China has introduced a 100 percent tariff on Canadian imports, leading to a surge in rapeseed meal futures prices. The Zhengzhou Exchange raised trading margin requirements to manage market volatility. Experts indicate that while short-term effects may be minimal, the long-term implications of the tariffs require scrutiny.
On Tuesday, the Zhengzhou Exchange increased trading margin requirements for certain rapeseed meal futures contracts from 7 percent to 9 percent. This adjustment follows China’s imposition of a 100 percent tariff on Canadian imports, which has resulted in a significant two-day price rally, elevating prices to their highest level in five months.
The most actively traded rapeseed meal futures contract rose by 7.23 percent, closing at 2,684 yuan per metric ton. This follows an impressive 6 percent gain in the previous session, marking prices not seen since September 2024.
The new trading margin changes will take effect from the settlement date of March 12. On Saturday, China announced a surprise 100 percent tariff affecting over $1 billion worth of Canadian rapeseed oil, oil cakes, and pea imports, along with a 25 percent duty on $1.6 billion in Canadian aquatic products and pork.
These tariffs have triggered increased market volatility, necessitating the exchange to enforce stricter margin rules to mitigate potential risks. Previously, on Monday, the exchange raised the minimum order size for rapeseed meal futures contracts to limit participation from smaller investors in an effort to stabilize prices.
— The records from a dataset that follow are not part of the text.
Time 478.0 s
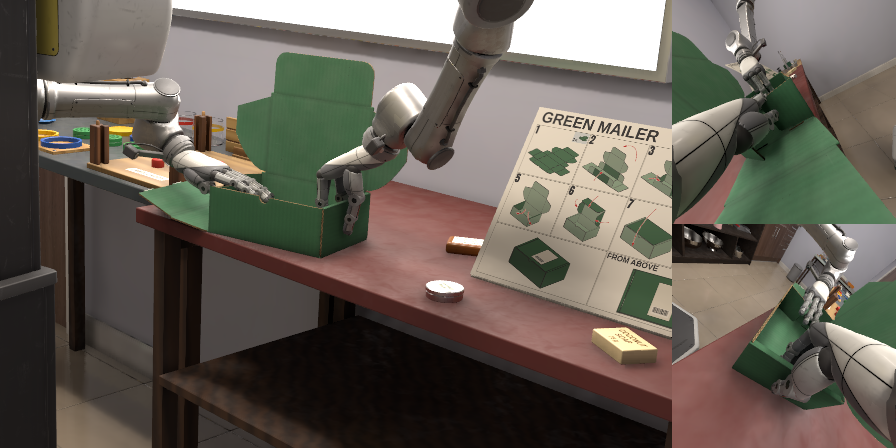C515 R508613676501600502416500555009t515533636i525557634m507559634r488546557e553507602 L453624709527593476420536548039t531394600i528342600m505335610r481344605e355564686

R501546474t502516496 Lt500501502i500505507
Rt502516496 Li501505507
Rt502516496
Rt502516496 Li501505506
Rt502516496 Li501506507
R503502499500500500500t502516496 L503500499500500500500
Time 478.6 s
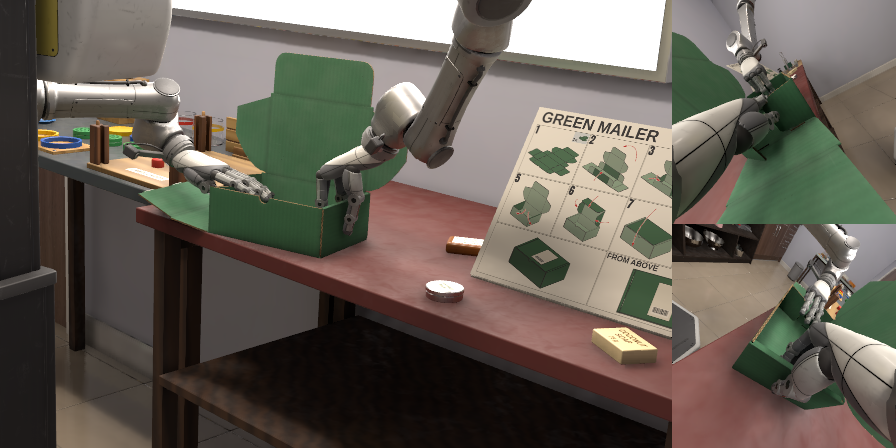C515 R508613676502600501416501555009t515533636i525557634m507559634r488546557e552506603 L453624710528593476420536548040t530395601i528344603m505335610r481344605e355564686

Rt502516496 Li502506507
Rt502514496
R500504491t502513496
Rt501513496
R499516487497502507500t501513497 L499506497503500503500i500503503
Data from Chinese customs reveals that, in 2024, China imported 2.02 million tonnes of rapeseed meal from Canada, constituting 73 percent of its total imports. Other principal suppliers for rapeseed include the UAE, Russia, and Ukraine.
A trader based in China remarked, “After tariffs, importers may face losses and contract defaults. Spot supply is sufficient now, but reduced imports could tighten future supply. Demand for rapeseed meal may need to be curtailed while monitoring shifts in the global trade chain.”
The Agriculture Ministry, in its monthly report, stated, “In the short term, this is expected to have minimal impact on the domestic supply of edible vegetable oils. However, the long-term effects of the trade policy implementation will require further attention.”
In conclusion, China’s recent trade tariffs on Canadian imports have ushered in a wave of market volatility, compelling the Zhengzhou Exchange to revise trading margin requirements for rapeseed meal futures. The increased tariffs have significant implications for importers and domestic markets, with experts suggesting that while immediate effects may be limited, the long-term outcomes necessitate careful observation.